As one of the greatest historians of all time, Ibn Khaldun, wrote in his unequaled historical work The Muqaddimah of the 14th Century:

God created and fashioned man in a form that can live and subsist only with the help of food . . . Through cooperation, the needs of a number of persons, many times greater than their own number, can be satisfied.

As this One World infrastructure emerges it increases the percentage of our total dependence upon remote food production capacity to the mass production capability and transport means of enormous companies operating under the global policy guidance of such organizations as the Chartered Institute of Transport in London, and the international banking community. As individuals, few of us would have any idea where to get a loaf of bread or yard of fabric other than in some supermarket and department store . . . and we are all dependent upon some form of efficient transport, electric power, gasoline at the pump, and boundless manufacturing capacity and versatility. Let that system collapse, at any point, and all of us will be helpless. A cooperating, working system is essential to survival; yet over-all it is a system without leadership and guidance.

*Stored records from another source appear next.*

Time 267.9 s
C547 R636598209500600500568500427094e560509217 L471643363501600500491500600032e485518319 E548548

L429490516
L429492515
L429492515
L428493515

At the same time the traditional family farm, and even community farms and industries, have all but vanished from the scene. This has created, at least in what we label, the advanced nations, a dearth of farmers and of people who have that basic experience along with that required in the food and home products industries. Furthermore, as this trend is amplified, the transport of farm produce has become increasingly assigned to the trucking industry, which has its over-land limits . . . mostly as applied to the tonnage limits of rural bridges, and the economical availability of petroleum.

As a result, something as simple as a trucking industry strike that keeps trucks out of any city for seventy- two hours or more, will lead to starvation and food riots. None of us know where to get food, if it is not in the nearby supermarket; and if we do have a stored supply of food locked in the cellar, we shall simply be the targets of those who do not. Food is the ultimate driving force. Under such predictable conditions, there will be waves of slaughter and eventually cannibalism. Man must eat, and the only way he can obtain adequate food supplies is through cooperation and the means to transport and distribute food and other basic necessities. This essential role is being diminished beyond the borderline. The lack of food supplies has already resulted in a form of covert genocide in many countries. Other essential shortages unavoidably follow.

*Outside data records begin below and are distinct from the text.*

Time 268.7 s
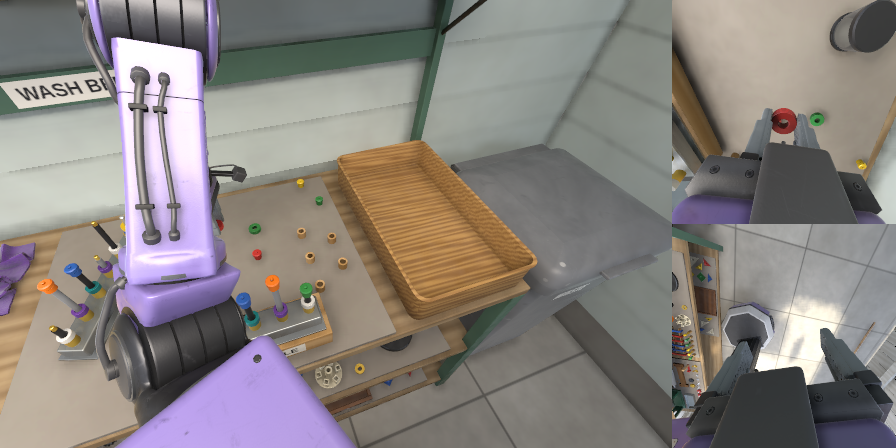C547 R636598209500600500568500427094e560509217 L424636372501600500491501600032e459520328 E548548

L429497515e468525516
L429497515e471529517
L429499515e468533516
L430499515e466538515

As Rudyard Kipling has said: "Transport is Civilization." The opposite is equally true, "Without reliable transport we are reduced to the state of barbarism."

These are fundamental statements of fact. In such a world, the Secret Team is the functional element of the dominant power. It is the point of the spear and is neither military nor police. It is covert: and the best (or worst) of both. It gets the job done whether it has political authorization and direction, or not. In this capacity, it acts independently. It is lawless. It operates everywhere with the best of all supporting facilities from special weaponry and advanced communications, with the assurance that its members will never be prosecuted. It is subservient to the Power Elite and protected by them. The Power Elite or High Cabal need not be Royalty in these days. They are their equals or better.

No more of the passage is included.